Freeholders may “resort to lawfare” to block the government’s £250 cap on ground rents, Angela Rayner has warned, as leasehold experts urged ministers to speed up the “glacial” pace of reform.
Keir Starmer announced a cap on ground rents for leaseholders in England and Wales as part of measures that also include a consultation on banning new leasehold flats and giving leaseholders the right to switch to commonhold.
The ground rent cap will drop to a “peppercorn” rate after 40 years, a move that leasehold campaign groups have long pushed for.
Rayner, who was a vocal proponent of the cap, urged the government to stand firm against landlords who opposed the changes and who previously launched a high court bid to try to stop some leasehold changes.
“We know that vested interests have repeatedly resorted to lawfare to block such measures and may do so again,” she told the House of Commons. “And we’ve already seen the scaremongering begin with outrageous claims that this will impact on life-saving building safety work.”
The housing minister, Matthew Pennycook, said: “Taking on vested interests opposed to change to bring about improvements in the lives of working people is what Labour governments do.”
The National Leasehold Campaign (NLC), a grassroots leaseholder group in England and Wales, said it was disappointed by the government’s decision not to immediately enforce peppercorn ground rents, although it acknowledged the cap would offer some relief.
“The cap will make a difference, particularly for people who bought new-build properties in the last 20 years with punitive ground rents,” said Jo Darbyshire, a co-founder of the NLC. “Ground rent is a charge for no service, it’s money for nothing. However, 40 years is an incredibly long time to wait for peppercorn ground rents.”
Linz Darlington, a managing director at the lease extension specialists Homehold, said that while the announcement was positive, it was “a long way from becoming law”.
“We are still waiting for much of the Leasehold and Freehold Reform Act 2024 to be implemented, 18 months after it gained royal assent,” he said. “For the cap to be of any benefit to leaseholders, we need this passed promptly and on to the statute books. At the current pace of reform, it may not be for many years to come.
“The speed of leasehold reform is glacial. We need meaningful reform and prompt implementation.”
The ground rent cap is part of the new draft leasehold and commonhold reform bill, which will also abolish forfeiture – when leaseholders can lose their home and the equity they built up by defaulting on a debt as low as £350.
It also will mean those living in a building with a commonhold model will have a say in the annual budget and how the building is run, and new protections when things go wrong.
The housing secretary, Steve Reed, said: “If you own a flat you can be forced to pay ground rents that can become completely unaffordable. We said we’d be on the side of leaseholders, which is why today we are capping ground rent, helping millions of leaseholders by saving them money and giving them control over their home.
“The leasehold system has tainted the dream of home ownership for so many.”

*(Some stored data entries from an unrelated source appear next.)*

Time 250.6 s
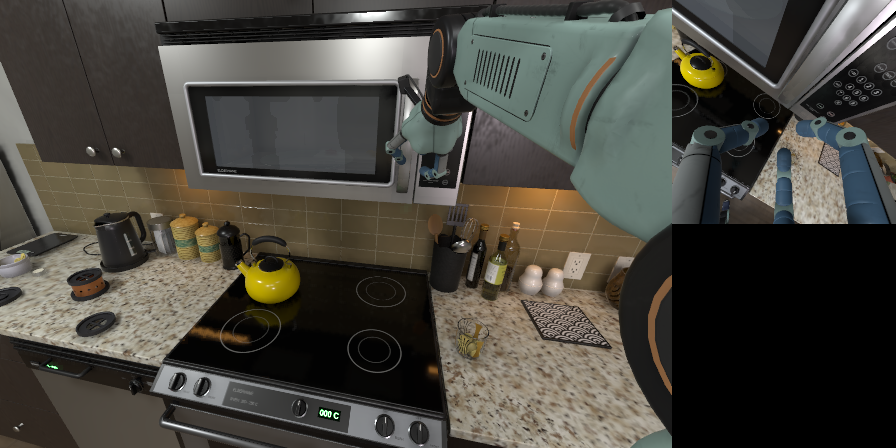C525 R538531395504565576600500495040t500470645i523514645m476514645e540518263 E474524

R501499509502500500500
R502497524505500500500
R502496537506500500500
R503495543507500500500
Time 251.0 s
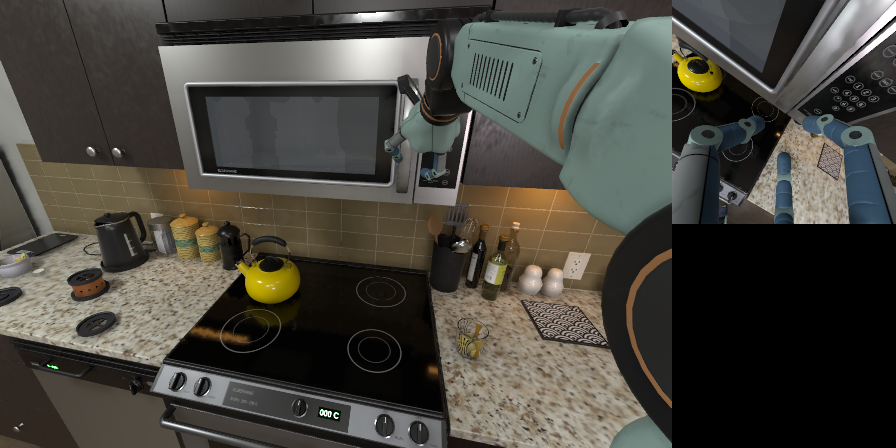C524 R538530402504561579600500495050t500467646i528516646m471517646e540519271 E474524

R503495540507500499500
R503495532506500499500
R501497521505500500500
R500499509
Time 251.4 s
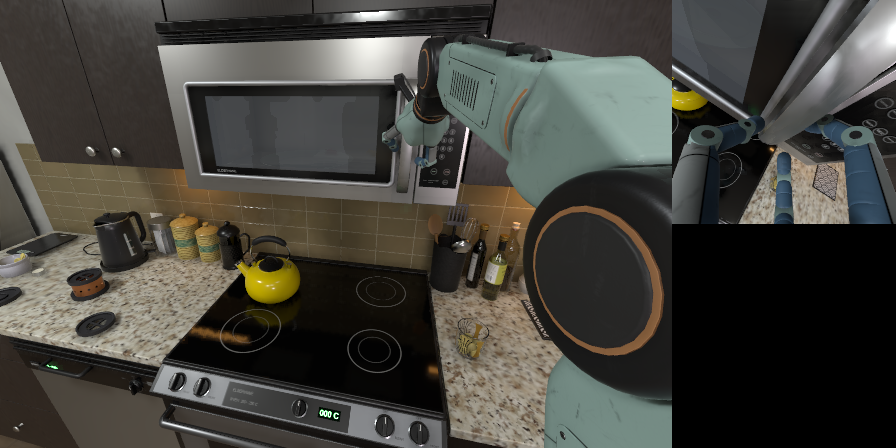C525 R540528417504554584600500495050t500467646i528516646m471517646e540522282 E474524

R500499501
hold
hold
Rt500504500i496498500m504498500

The Residential Freehold Association, the trade body representing professional freeholders, has argued that a “forced exit of professional freeholders from the sector” would pass their responsibilities under the Building Safety Act to leaseholders and hinder building safety projects.

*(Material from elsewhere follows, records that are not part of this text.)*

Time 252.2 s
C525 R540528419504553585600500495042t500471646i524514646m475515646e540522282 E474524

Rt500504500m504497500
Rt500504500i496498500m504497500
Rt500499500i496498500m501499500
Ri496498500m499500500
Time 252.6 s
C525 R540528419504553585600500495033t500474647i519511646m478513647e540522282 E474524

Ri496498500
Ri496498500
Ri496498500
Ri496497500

It also said the cap on ground rent was “a wholly unjustified interference with existing property rights” and would “seriously damage investor confidence in the UK housing market”.
Others have also issued warnings about the potential risks of the commonhold system. Justin Herbert, a managing director at Residential Management Group, one of the largest property management companies in the country, said residents should have more control over how their buildings were run but he advocated a blended model.
“While commonhold may be well intentioned, full control comes with full responsibility,” he said. “We have seen the consequences of that first-hand, including a scheme where fire safety failures led to a building being closed for years and residents left homeless.
“A blended model puts residents in charge of every key decision, while experienced managing agents retain responsibility for building safety and regulatory compliance.”